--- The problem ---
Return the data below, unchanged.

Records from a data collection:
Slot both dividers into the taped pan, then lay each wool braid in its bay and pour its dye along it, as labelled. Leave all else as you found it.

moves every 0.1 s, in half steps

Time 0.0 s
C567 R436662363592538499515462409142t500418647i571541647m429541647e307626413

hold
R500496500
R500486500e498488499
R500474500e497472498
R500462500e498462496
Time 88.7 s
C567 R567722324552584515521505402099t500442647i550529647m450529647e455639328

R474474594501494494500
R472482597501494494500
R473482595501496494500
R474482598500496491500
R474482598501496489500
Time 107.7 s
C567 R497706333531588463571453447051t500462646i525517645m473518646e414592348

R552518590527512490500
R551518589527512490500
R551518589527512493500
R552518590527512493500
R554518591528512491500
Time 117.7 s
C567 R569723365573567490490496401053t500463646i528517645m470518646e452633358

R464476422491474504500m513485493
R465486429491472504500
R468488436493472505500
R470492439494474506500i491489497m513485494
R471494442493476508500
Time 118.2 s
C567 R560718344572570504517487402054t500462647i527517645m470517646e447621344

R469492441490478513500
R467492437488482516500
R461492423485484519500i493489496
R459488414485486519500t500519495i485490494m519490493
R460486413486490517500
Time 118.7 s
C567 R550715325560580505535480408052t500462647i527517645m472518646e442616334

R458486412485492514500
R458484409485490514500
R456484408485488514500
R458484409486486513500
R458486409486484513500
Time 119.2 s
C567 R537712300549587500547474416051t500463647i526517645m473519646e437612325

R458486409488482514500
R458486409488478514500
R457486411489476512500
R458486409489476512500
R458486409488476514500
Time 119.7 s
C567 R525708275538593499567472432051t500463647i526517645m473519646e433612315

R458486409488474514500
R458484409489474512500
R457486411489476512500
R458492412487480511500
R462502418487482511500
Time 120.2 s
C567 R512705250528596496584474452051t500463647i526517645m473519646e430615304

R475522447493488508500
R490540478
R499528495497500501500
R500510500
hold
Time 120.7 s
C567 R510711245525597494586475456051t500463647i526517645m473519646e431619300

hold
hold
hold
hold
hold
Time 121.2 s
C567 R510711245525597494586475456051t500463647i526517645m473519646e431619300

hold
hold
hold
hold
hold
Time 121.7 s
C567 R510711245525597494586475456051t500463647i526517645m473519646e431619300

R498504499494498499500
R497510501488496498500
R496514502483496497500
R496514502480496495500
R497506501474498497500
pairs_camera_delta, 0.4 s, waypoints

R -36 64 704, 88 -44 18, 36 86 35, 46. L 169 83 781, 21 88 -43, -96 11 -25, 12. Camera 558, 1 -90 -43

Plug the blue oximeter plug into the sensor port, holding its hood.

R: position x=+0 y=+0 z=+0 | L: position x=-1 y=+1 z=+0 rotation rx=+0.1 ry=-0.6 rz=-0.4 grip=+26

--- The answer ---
Slot both dividers into the taped pan, then lay each wool braid in its bay and pour its dye along it, as labelled. Leave all else as you found it.

moves every 0.1 s, in half steps

Time 0.0 s
C567 R436662363592538499515462409142t500418647i571541647m429541647e307626413

hold
R500496500
R500486500e498488499
R500474500e497472498
R500462500e498462496
Time 88.7 s
C567 R567722324552584515521505402099t500442647i550529647m450529647e455639328

R474474594501494494500
R472482597501494494500
R473482595501496494500
R474482598500496491500
R474482598501496489500
Time 107.7 s
C567 R497706333531588463571453447051t500462646i525517645m473518646e414592348

R552518590527512490500
R551518589527512490500
R551518589527512493500
R552518590527512493500
R554518591528512491500
Time 117.7 s
C567 R569723365573567490490496401053t500463646i528517645m470518646e452633358

R464476422491474504500m513485493
R465486429491472504500
R468488436493472505500
R470492439494474506500i491489497m513485494
R471494442493476508500
Time 118.2 s
C567 R560718344572570504517487402054t500462647i527517645m470517646e447621344

R469492441490478513500
R467492437488482516500
R461492423485484519500i493489496
R459488414485486519500t500519495i485490494m519490493
R460486413486490517500
Time 118.7 s
C567 R550715325560580505535480408052t500462647i527517645m472518646e442616334

R458486412485492514500
R458484409485490514500
R456484408485488514500
R458484409486486513500
R458486409486484513500
Time 119.2 s
C567 R537712300549587500547474416051t500463647i526517645m473519646e437612325

R458486409488482514500
R458486409488478514500
R457486411489476512500
R458486409489476512500
R458486409488476514500
Time 119.7 s
C567 R525708275538593499567472432051t500463647i526517645m473519646e433612315

R458486409488474514500
R458484409489474512500
R457486411489476512500
R458492412487480511500
R462502418487482511500
Time 120.2 s
C567 R512705250528596496584474452051t500463647i526517645m473519646e430615304

R475522447493488508500
R490540478
R499528495497500501500
R500510500
hold
Time 120.7 s
C567 R510711245525597494586475456051t500463647i526517645m473519646e431619300

hold
hold
hold
hold
hold
Time 121.2 s
C567 R510711245525597494586475456051t500463647i526517645m473519646e431619300

hold
hold
hold
hold
hold
Time 121.7 s
C567 R510711245525597494586475456051t500463647i526517645m473519646e431619300

R498504499494498499500
R497510501488496498500
R496514502483496497500
R496514502480496495500
R497506501474498497500
pairs_camera_delta, 0.4 s, waypoints

R -36 64 704, 88 -44 18, 36 86 35, 46. L 169 83 781, 21 88 -43, -96 11 -25, 12. Camera 558, 1 -90 -43

Plug the blue oximeter plug into the sensor port, holding its hood.

R: position x=+0 y=+0 z=+0 | L: position x=-1 y=+1 z=+0 rotation rx=+0.1 ry=-0.6 rz=-0.4 grip=+26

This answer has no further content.